4. Per-Task-Type Permission Profiles (Partially Implemented)

Config schema only

task_profiles is present in the config schema and values are stored, but per-task-type file pattern restrictions (allowed_file_patterns, blocked_file_patterns) are not enforced at runtime. The controller reads AllowedTaskTypes for validation but does not yet apply profile-level constraints to agent pods.

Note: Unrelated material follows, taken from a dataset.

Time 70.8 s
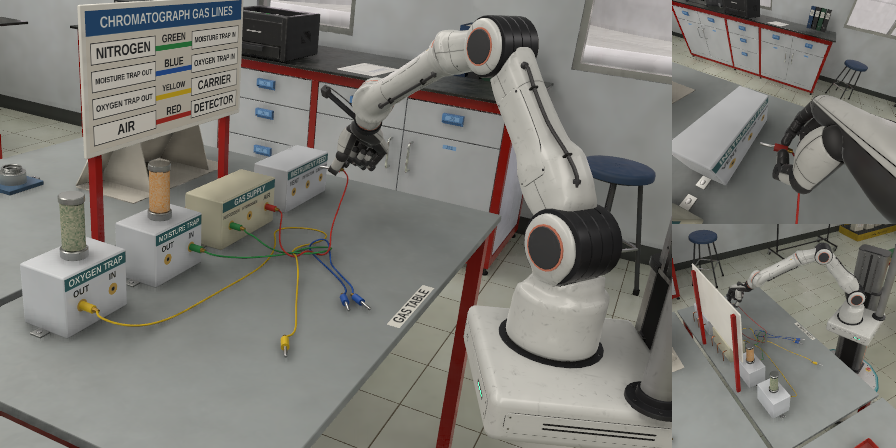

The task_profiles config structure is defined for future enforcement:

guardrails:
  task_profiles:
    dependency_upgrade:
      allowed_file_patterns:
        - "pyproject.toml"
        - "requirements*.txt"
      max_cost_per_job: 30.00
      max_job_duration_minutes: 60

    bug_fix:
      blocked_file_patterns:
        - "**/migrations/**"
        - "**/auth/**"
      max_cost_per_job: 50.00

    documentation:
      allowed_file_patterns:
        - "*.md"
        - "docs/**"
      blocked_commands:
        - "git push"
      max_cost_per_job: 10.00

The controller selects the profile based on ticket labels or the ticket_type field from the ticketing backend.

5. Quality Gate

An optional post-completion review that runs as a separate K8s Job:

quality_gate:
  enabled: true
  mode: "post-completion"
  engine: claude-code
  max_cost_per_review: 5.00
  security_checks:
    scan_for_secrets: true
    check_owasp_patterns: true
    verify_guardrail_compliance: true
    check_dependency_cves: true
  on_failure: "retry_with_feedback"

The quality gate is read-only — it cannot modify the repository.

6. Progress Watchdog

Detects agents that are stalled, looping, or unproductive during execution:

progress_watchdog:
  enabled: true
  check_interval_seconds: 60
  min_consecutive_ticks: 2
  research_grace_period_minutes: 5
  loop_detection_threshold: 10
  thrashing_token_threshold: 80000
  stall_idle_seconds: 300
  cost_velocity_max_per_10_min: 15.00
  unanswered_human_timeout_minutes: 30

Detection Rules

Rule Detects Action
Loop detection Same tool call repeated N times Terminate with feedback
Thrashing High token use, no file changes Warn, then terminate
Stall No tool calls for N seconds Terminate
Cost velocity Spending > $X per 10 minutes Warn
Telemetry failure Heartbeat stopped advancing Warn
Unanswered human NeedsHuman with no response Terminate and notify

All terminate actions require the anomaly to persist for at least min_consecutive_ticks checks to prevent false positives.